I have a bunch of BB's. If I notice one slowing down, it goes in for an maintenance overhaul.
I have an older AHM 4-4-0 steamer that was my Dad's, ran ok if I cranked up the power & gave it a shove to get it going.
I spent over an hour cleaning the 40+ years of gunk off the wheels, & the thing ran on the track, powered by my MRC power pack at crawling speeds.
My new thing to do is to use a delrin safe synthetic lube for the gears in the trucks. Used it on 2 so far with good results. Spent a bit of time removing the white grease I had been using from all of the gears to do this but it has been worth it.
If you're not sure of the motor, take the truck off the frame & power up the motor. If it spins fine, it's not the motor!
Gordon
Brought to you by the letters C.P.R. as well as D&H!
K1a - all the way
Thanks to those that replied again. Unfortunately, I just finished going over the ENTIRE gear assembly, cam shafts, wheels, etc, with one conclusion: the motor is toast. I took my SDP40 (also a BB, same dual flywheel), took the motor out, put that one in the Dash 2, and checked it out. Sure enough, the unit ran like new. The wheels were freshly cleaned and lubed up, the L-contacts were polished up, and I took the power-hungry bulb out of the loop. Still, the motor wouldn't go. I'd get short bursts, but it'd always stall out. The track was brand new too, so I know thats not bad. I have an MRC Tech 4 dual cab powerplant, and I just replaced all the contact wiring, so that can't be the problem. I'm going to go to the local model railroad authority tomorrow and have him test it on the shop layout. If it still dies there, I know to get a new motor and retire the old one, military style.
Here's a link to a how to on replacing an Athearn motor with a Sagami:
http://www.trainlife.com/magazines/pages/20/1464/august-1990-page-32
The simplest solution is to get an Athearn motor or a Helix Humper drop in replacement motor.

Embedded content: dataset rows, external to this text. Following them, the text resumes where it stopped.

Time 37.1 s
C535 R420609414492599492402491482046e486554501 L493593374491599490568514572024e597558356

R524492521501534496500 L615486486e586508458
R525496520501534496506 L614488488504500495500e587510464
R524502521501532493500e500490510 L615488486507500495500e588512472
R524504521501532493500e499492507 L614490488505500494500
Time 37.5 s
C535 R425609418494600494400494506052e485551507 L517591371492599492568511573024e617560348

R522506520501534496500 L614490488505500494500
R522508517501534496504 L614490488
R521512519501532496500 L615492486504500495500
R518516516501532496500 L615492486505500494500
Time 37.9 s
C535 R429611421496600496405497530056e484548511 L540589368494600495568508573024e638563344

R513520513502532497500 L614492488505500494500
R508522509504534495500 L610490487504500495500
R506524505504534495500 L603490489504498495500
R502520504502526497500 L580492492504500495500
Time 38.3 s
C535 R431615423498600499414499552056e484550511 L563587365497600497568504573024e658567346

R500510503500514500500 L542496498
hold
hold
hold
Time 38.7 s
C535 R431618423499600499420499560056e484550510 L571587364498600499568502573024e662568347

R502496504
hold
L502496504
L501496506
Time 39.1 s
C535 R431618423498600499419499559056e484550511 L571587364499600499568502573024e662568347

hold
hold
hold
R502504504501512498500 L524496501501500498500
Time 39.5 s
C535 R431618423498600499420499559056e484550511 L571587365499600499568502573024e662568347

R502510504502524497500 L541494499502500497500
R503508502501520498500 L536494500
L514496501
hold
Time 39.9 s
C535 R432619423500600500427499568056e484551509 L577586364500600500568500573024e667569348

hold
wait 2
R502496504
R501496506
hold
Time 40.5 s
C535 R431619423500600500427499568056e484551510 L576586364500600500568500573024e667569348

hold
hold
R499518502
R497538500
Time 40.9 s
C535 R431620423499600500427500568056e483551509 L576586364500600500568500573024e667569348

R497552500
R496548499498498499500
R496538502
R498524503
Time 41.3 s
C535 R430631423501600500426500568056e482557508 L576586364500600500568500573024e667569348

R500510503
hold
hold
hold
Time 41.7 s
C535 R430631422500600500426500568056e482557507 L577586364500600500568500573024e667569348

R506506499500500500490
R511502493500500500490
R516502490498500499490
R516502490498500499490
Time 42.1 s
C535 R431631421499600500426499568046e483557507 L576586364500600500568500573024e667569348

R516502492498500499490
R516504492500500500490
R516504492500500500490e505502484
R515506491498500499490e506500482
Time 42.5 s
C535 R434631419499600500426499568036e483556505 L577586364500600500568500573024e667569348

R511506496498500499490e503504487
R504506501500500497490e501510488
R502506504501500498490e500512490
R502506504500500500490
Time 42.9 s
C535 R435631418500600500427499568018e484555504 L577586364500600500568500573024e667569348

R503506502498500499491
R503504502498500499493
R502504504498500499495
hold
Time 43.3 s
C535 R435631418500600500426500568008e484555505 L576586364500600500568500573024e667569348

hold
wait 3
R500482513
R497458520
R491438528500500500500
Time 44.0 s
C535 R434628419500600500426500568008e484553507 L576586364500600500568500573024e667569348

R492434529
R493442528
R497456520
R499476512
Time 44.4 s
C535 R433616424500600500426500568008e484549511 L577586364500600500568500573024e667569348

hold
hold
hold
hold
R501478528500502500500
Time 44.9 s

http://www.alliancelocomotiveproducts.com/
I like the HelixHumper motors. Very easy to install and they run really really well.
-CP
Train Modeler I remotor with NWSL or Kato motors. The Kato uses the hex drive system as do the new genesis athearn units. So you'll have to change the cup on the worm gear shaft. Richard
Can you use the newer Genesis / Athearn worm gear assembly? It seems to be a better design, using a nylon worm gear rather than metal. it is also already a hex drive shaft. Are the Kato motors a drop in replacement for the SD40 motors? Thanks.
Len S
Thanks everyone. I took the entire motor apart, cleaned it out, de-gunked the contacts, and set her off. Worked like charm, just figured out I had to clean the track. Other than that, it works great!
B30-7CR I'm really in a jam on this one. I'm trying to decide if updrading my ancient Athearn SD40-2 with a new motor is worth it or if I should scrap it and buy a brand new locomotive. This 40-2 is my personal favorite and I would hate to see it be junked after so many years of faithful service.
THAT is NOT a Dinosaur! Atheran Dinosaurs had RUBBER BAND DRIVES!
The Route of the Broadway Lion The Largest Subway Layout in North Dakota.
Here there be cats. LIONS with CAMERAS
HH motors and NWSL wheels. BIG IMPROVEMENT ON THE BB LOCOS. Constant lighting also easy.